Ma sul ghiacciaio – parenti e amici ne sono ormai certi – è morto anche Davide Miotti, che di anni ne aveva 51, guida alpina di Tezze sul Brenta e molto conosciuto perché titolare di un negozio di articoli sportivi, scalatore di vette da oltre 25 anni. Su quelle cime era salito più volte negli ultimi giorni, come racconta di nuovo il suo profilo Facebook: portava su lui gli altri alpinisti, spiegava loro i rischi, li ammoniva persino sullo stato di salute precario delle montagne e sul rispetto necessario per scalarle. Le ultime foto risalgono a cinque giorni fa: Davide era sul Sassolungo, la cima grande di Lavaredo, «Weekend di vie normali con la N maiuscola immersi nel patrimonio Unesco più indiscutibile che ci sia» scriveva. Dispersa con lui la moglie, Erica Campagnaro, anche lei appassionata scalatrice. La coppia, che viveva a Cittadella, in provincia di Padova, aveva due figli di 25 e 16 anni.

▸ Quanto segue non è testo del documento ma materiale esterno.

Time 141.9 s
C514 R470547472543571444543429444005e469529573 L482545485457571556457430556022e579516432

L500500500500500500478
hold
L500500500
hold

Trovare qualcun altro vivo sembra ormai impossibile. Troppo grande la mole di detriti che ha travolto gli escursionisti («un condominio di ghiaccio» l’ha definita il governatore del Veneto Luca Zaia al suo arrivo a Canazei, visibilmente commosso per il tributo altissimo pagato dai cittadini veneti coinvolti nella tragedia), troppo violenta la velocità con cui la massa di ghiaccio e massi è corsa giù per la montagna, fino a 300 chilometri all’ora e troppo difficile le operazioni di soccorso, rallentate – sembra una beffa – dall’ondata di maltempo che proprio ieri mattina ha paralizzato la Val di Fassa. Si spera ancora, invece, per gli 8 feriti portati in salvo subito dopo l’incidente, tre dei quali gravissimi: due cittadini tedeschi, come ha confermato il ministro degli Esteri a Berlino, ricoverati in terapia intensiva a Belluno (si tratta di un uomo di 67 anni e di una donna di 58 anni, entrambi in prognosi riservata).

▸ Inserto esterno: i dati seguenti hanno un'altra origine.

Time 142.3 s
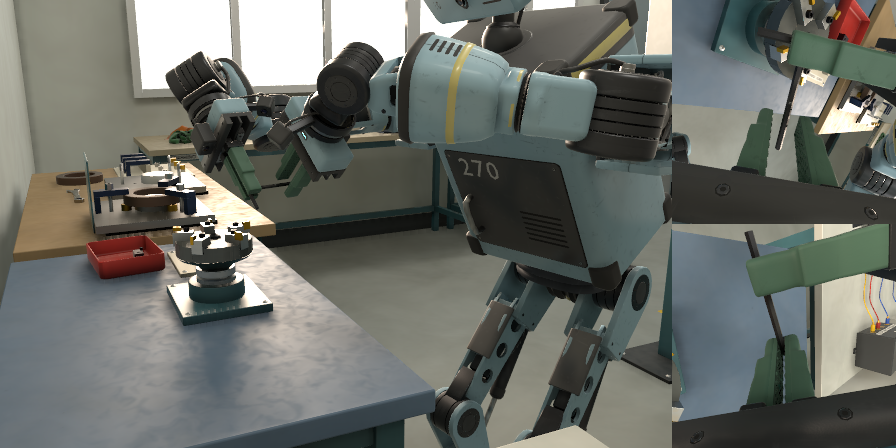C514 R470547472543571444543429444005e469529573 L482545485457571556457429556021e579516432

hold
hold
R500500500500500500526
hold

E poi un terzo uomo, di quarant’anni circa, che lotta per la vita a Treviso: nessuno l’ha ancora riconosciuto, anche per le condizioni devastanti del suo corpo all’accesso in Pronto soccorso, che hanno reso quasi impossibile persino togliergli di dosso i vestiti che indossava. Gli altri, meno gravi, sono a Trento: una donna di Pergine Valsugana di 29 anni, in Rianimazione; un’altra di Como, 51 anni, ricoverata in reparto, a cui si aggiungono un 27enne di Barbarano Mossano (Vicenza), inizialmente portato in ospedale a Cavalese e poi trasferito al Santa Chiara. In condizioni stabili, anche lui ricoverato in reparto, un 33enne di Pergine Valsugana (Trento) che inizialmente era stato portato a Bolzano ed ora è in Rianimazione, sempre a Trento.